In fact she should consider making it part of Twitter's Terms of Service: "If a sponsor tries in any way to suppress complaints about a product, that will be taken as an admission that the product is harmful and the sponsor is not trying to repair the damage, so the sponsor will be permanently banned." And stick to that, however big and rich the corporaiton is and however much they offer. Make that an advertising point for Twitter. "Bayer tried to suppress the Glyphosate Awareness movement? Bayer's gone. Lilly failed to encourage the newspapers to print the results of an analysis of a homicide-suicide's blood tests? Lilly will never be seen on Twitter. Merck had the gall to say rude things to and about people whose children were harmed by vaccines? Die, Merck, die."
If people have, inadvertently and in good faith, made a product that turned out to be more harmful than they thought it would be, then the way for them to demonstrate that good faith is to take everything the indignant customers throw at them. Humbly. Gratefully. With sincere penitence. "Yes, Sir, it's possible that our product hastened the progress of your cancer. Please accept our deepest apologies and know that your widow and orphans will never be poor," s all Bayer should have had to say--over and over, with different specifics and pronouns--since the total global ban onglyphosate that should have gone into effect in 2018.
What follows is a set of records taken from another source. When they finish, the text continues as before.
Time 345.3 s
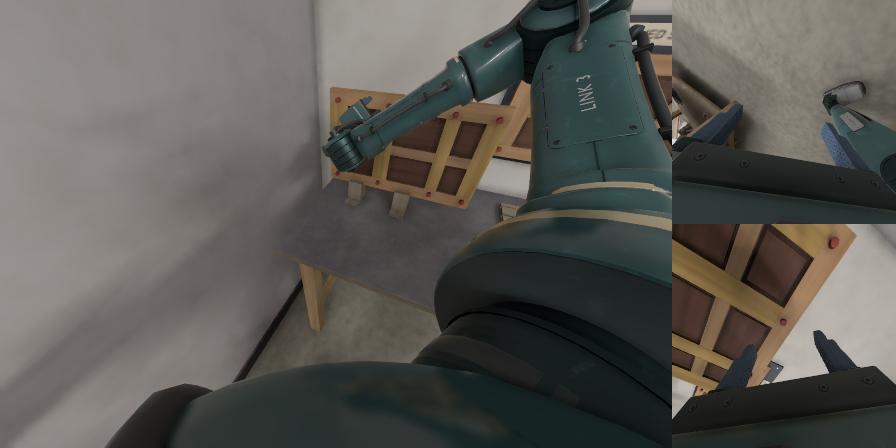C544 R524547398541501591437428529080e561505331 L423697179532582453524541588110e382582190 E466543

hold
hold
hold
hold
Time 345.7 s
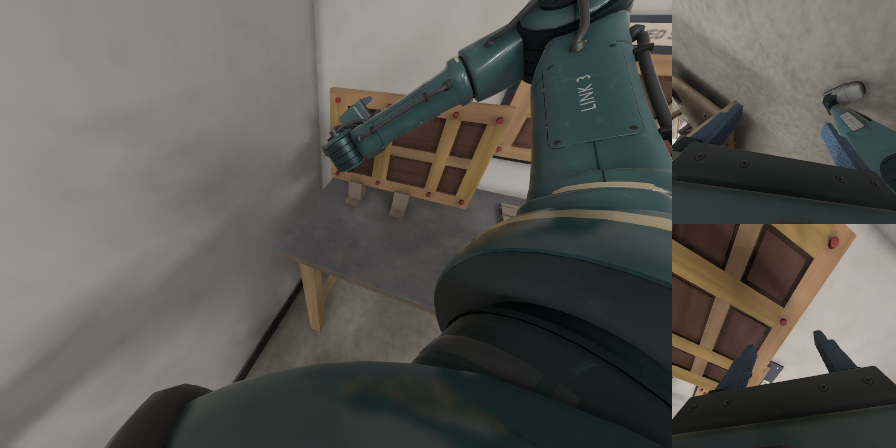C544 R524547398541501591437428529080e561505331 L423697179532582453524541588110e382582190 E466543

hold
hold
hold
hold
It's been said that, if you look out the window and see a little old lady being beaten until blood drips on the pavement, and you don't feel a reaction, you are what they call a psychopath. Well, I happen to be a little old lady, and I've been battered by repeated glyphosate poisoning--of the air, of food, of water--many times. So far I've not gushed blood onto pavement--only a bathroom floor, once, and you may be sure I scrubbed that floor. But there've been enough days in the past two years when I've stayed home, because I was likely to gush blood onto pavement, that I now classify myself as disabled. I do not want a pension. I want to go back to work. I want that glyphosate ban. And if you don't feel a reaction, you might want to talk to a psychiatrist about that.
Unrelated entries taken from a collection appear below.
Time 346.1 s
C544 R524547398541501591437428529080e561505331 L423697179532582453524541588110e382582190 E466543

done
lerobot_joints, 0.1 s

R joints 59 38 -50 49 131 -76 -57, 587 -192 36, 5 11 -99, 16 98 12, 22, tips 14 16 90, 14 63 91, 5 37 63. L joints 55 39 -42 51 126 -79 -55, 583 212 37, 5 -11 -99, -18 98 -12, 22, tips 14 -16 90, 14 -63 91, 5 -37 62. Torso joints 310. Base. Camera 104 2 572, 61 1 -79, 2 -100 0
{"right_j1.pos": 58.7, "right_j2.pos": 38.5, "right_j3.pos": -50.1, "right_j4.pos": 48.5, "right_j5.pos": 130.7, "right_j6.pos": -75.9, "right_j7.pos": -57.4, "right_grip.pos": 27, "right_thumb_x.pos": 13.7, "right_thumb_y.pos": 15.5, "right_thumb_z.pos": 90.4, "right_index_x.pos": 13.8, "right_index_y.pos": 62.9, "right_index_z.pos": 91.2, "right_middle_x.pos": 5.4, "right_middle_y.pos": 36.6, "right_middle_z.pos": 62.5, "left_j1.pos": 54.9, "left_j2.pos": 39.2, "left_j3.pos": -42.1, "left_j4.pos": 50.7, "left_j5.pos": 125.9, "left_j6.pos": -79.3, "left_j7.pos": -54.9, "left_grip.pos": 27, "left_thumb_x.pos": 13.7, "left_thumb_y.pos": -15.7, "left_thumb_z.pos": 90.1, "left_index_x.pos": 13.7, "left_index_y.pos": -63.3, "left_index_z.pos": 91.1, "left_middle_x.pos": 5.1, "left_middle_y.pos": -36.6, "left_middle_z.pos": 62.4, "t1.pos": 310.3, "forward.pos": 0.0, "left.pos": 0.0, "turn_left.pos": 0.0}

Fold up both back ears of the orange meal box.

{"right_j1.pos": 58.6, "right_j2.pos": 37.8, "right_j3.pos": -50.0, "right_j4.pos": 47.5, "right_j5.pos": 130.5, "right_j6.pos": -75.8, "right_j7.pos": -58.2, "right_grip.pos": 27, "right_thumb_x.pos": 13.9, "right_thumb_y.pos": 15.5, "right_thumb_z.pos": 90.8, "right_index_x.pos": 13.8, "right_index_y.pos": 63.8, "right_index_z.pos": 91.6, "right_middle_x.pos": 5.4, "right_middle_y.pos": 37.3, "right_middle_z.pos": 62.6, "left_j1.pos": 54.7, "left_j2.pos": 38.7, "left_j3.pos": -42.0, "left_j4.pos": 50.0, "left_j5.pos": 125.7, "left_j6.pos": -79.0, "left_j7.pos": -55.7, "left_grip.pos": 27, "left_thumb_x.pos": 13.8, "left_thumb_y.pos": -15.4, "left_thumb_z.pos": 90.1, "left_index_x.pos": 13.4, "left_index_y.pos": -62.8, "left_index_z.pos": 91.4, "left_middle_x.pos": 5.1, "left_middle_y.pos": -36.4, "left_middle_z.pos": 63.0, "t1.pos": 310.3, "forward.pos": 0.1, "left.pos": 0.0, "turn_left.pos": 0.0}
Feel that reaction, Yaccarino, and reconnect the global Glyphosate Awareness network Twitter helped me build, before the coward-boy Agrawal let Bayer interfere with our telling the truth. We've all heard and heard and heard about the coronavirus panic and the fear that people might not be saved by the vaccines that turned out to make them more vulnerable to the way the virus had mutated by the time the vaccine was available...oh well, anyway, it seemed to be so terribly necessary to censor anti-vaccine tweets so that...BOSH, I say. Everyone in Glyphosate Awareness knows the corporate censorship started with us, after political censorship had found a way to exploit the system during the 2016 elections. (Lilly had been leaning on newspapers not to print the most important fact in every homicide-suicide story since 2001, and Merck may have been gaslighting and insulting people with vaccine injury claims before that.)
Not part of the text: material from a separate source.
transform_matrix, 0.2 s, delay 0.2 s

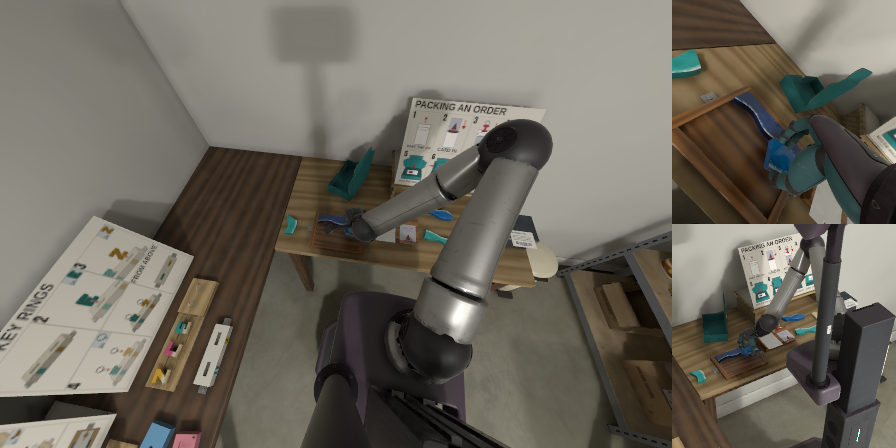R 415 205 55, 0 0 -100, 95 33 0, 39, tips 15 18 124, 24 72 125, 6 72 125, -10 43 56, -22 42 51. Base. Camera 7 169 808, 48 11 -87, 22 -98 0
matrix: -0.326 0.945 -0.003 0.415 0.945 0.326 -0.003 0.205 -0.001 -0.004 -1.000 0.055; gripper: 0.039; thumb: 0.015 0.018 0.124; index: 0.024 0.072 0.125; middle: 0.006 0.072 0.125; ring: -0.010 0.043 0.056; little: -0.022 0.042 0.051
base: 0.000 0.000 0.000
Twitter needs to take a firm stand on its first principles. Sponsors with genuine good intentions need to support that firm stand. Nothing must be offered to those who want to censor the unpleasant truth about their products except endless, boundless contempt.
If a corporation has any right to continue to exist, its executives and stockholders need to accept that market forces are what nature intended to impose morality on the corporation. Censorship must not be allowed to protect the corporation's profits. Rather,, any attempt to suppress the facts about a product must cut so deeply into the corporation's profits that nobody would dare to suggest such an immoral, unethical, stupid idea.
And if that means the Democratic Party has a lot of apologizing to do for having hidden behind the filthy coattails of the corporate censors, during even one election--and if that little venture into censorship costs all Democrats any chance at State or federal office for another decade!--even that would serve the Ds right. They didn't start apologizing and purging their ranks soon enough. They need to be doing that, nonstop, from now until November.